Aktualności

Wszystkie aktualności

Nieudany weekend dla drużyn Lubczy

Mecz piątej z czwartą drużyną ligowej tabeli był doskonałą promocją III ligi siatkówki mężczyzn. Nie zabrakło długich wymian, efektownych ataków, a przede wszystkim emocji i zwrotów akcji. Z perspektywy gospodarzy zabrakło tylko zwycięstwa, które co najmniej trzy razy było na wyciągnięcie ręki.

Lubcza rozpoczęła spotkanie nieco lepiej i szybko wypracowała trzypunktową zaliczkę. Rywale od samego początku mieli spore problemy z odbiorem zagrywki, co utrudniało im konstruowanie akcji. W zespole z Racławówki nie zawodzili Hołobut i Fedko, którzy ze spokojem kończyli kontry. Zespół z Głogowa w grze próbował utrzymywać jeszcze Kazała, ale przewaga miejscowych cały czas się utrzymywała. W końcówce drużyna Lubczy jeszcze przyśpieszyła, grając odrzucającym serwisem. Ostatecznie gospodarze zwyciężyli 25:20.

Pierwsze piłki drugiej odsłony padły łupem siatkarzy Głogovii, którzy objęli prowadzenie 4:1. Ich prowadzenie utrzymywało się do stanu 11:8, a ciężar w ataku spoczywał na Rafale Mardoniu. Jednak w tym momencie Lubcza rozgrywała jedno z najlepszych spotkań w tym sezonie. W polu zagrywki przez długi okres pozostawał Patryk Masłowski, który ostrzeliwał serwisem libero głogowian. Bezbłędne kontry Fedko i Śwista pozwoliły miejscowym objąć prowadzenie 14:11. Kolejną serię punktową gospodarze uzyskali dzięki trudnym zagrywkom Brylińskiego, a kilka bloków zaprezentował Kuśnierz. Zespół Lubczy grał w tym fragmencie bardzo pewnie i nie pozostawił rywalom złudzeń, zwyciężając 25:17.

"Koncert" Lubczy trwał także na początku kolejnego seta, kiedy to gospodarze prowadzili 5:1, jednak po trudnych serwisach Marcina Bachórza, Głogovia doprowadziła do remisu. Tym razem ekipie trenerów Masłowskiego i Tereszkiewicza nie udało się odskoczyć, a głogowianie kilka razy zagrali środkiem i znacząco poprawili odbiór zagrywki. Przez cały set sytuacja wyglądała podobnie. Goście uciekali na dwa punkty, po czym szybko Lubcza odrabiała straty. Tak było aż do stanu 15:15, kiedy to Głogovia przeprowadziła decydujący atak. Dobrze zagrywał Gaweł, a ekipa z Racławówki popełniła kilka błędów i po chwili przegrywała 18:15. Tej trzypunktowej straty przyjezdni już nie wypuścili i ostatecznie zwyciężyli 25:22.

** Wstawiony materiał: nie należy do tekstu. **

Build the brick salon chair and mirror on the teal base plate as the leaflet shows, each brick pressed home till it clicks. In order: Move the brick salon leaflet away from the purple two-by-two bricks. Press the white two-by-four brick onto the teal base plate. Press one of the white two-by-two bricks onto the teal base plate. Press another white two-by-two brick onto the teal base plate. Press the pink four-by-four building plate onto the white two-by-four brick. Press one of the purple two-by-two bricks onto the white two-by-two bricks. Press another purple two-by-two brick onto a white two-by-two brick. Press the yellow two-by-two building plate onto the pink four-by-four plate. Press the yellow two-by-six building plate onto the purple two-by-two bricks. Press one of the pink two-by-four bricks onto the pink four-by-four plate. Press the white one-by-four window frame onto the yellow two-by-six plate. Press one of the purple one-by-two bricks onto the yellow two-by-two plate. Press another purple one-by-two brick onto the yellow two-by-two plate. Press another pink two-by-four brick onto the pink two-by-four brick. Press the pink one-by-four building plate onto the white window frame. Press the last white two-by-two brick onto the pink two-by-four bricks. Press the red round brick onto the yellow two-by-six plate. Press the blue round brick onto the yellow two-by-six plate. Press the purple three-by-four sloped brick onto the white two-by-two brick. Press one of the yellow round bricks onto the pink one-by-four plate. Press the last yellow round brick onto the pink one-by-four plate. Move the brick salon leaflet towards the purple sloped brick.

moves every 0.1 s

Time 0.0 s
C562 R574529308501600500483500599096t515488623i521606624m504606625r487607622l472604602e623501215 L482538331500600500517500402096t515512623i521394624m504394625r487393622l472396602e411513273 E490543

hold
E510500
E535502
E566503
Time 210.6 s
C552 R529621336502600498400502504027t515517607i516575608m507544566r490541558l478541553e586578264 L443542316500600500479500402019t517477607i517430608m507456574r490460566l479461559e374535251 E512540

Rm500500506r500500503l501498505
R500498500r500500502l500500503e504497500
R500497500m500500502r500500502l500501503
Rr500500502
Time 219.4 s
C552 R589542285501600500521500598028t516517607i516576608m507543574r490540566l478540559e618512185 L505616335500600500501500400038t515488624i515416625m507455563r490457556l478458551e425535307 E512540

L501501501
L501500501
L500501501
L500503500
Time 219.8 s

Początkowo w czwartym secie, żadna z ekip nie była w stanie odskoczyć i kibice oglądali okres walki punkt za punkt. Dobrze w tym fragmencie spisywali się środkowi Lubczy, a dynamicznymi ataki ze skrzydeł popisywał się Fedko. Pozwoliło to miejscowym na osiągnięcie pierwszej wyraźnej zaliczki i przy stanie 14:10 trener gości Tomasz Jendryassek musiał poprosić o czas. Drużyna z Racławówki prowadziła 18:13 i miała dwie okazje do kontr, po kapitalnych obronach Przemysława Marcia. Przy stanie 18:14 zagrywką kilkakrotnie trafił Rafał Mardoń i prowadzenie Lubczy zmalało do dwóch oczek. Gospodarze raz jeszcze popracowali blokiem i prowadzili 21:18. Wydawało się, że są na najlepszej drodze do zwycięstwa, lecz rywale raz jeszcze poderwali się do walki. Odrzucające serwisy Marcina Bachórza i kilka pomyłek po stronie gospodarzy sprawiło, że to goście objęli prowadzenie 22:21. Przy stanie 23:23 wydawało się, że Lubcza przejmie inicjatywę, jednak to Głogovia zdobyła kolejne dwa punkty i o wszystkim miał zdecydować tie-break.
 
W pierwszej części piątego seta dwupunktową zaliczkę utrzymywali gospodarze, jednak głogowianie nie zamierzali odpuszczać i nie tracili dystansu. Skuteczne serwisy Kuśnierza i silne zagrywki Fedko dały Lubczy prowadzenie 8:6. Ta zaliczka gospodarzy utrzymywała się przez dłuższy czas, aż do stanu 12:10. Ponownie zagrywką zaryzykował Marcin Bachórz wyprowadzając swoją ekipę na 13:12. Goście jako pierwsi wypracowali meczbola, lecz znakomity atak po prostej Macieja Śwista oraz blok Mateusza Brylińskiego sprawił, że inicjatywa powróciła na stronę Lubczy. Atmosfera w hali sięgnęła zenitu, a niesieni dopingiem publiczności gospodarze mieli pięć piłek meczowych. Z dramatycznej końcówki zwycięsko wyszli jednak głogowianie zwyciężając 20:22 i w całym meczu 2:3.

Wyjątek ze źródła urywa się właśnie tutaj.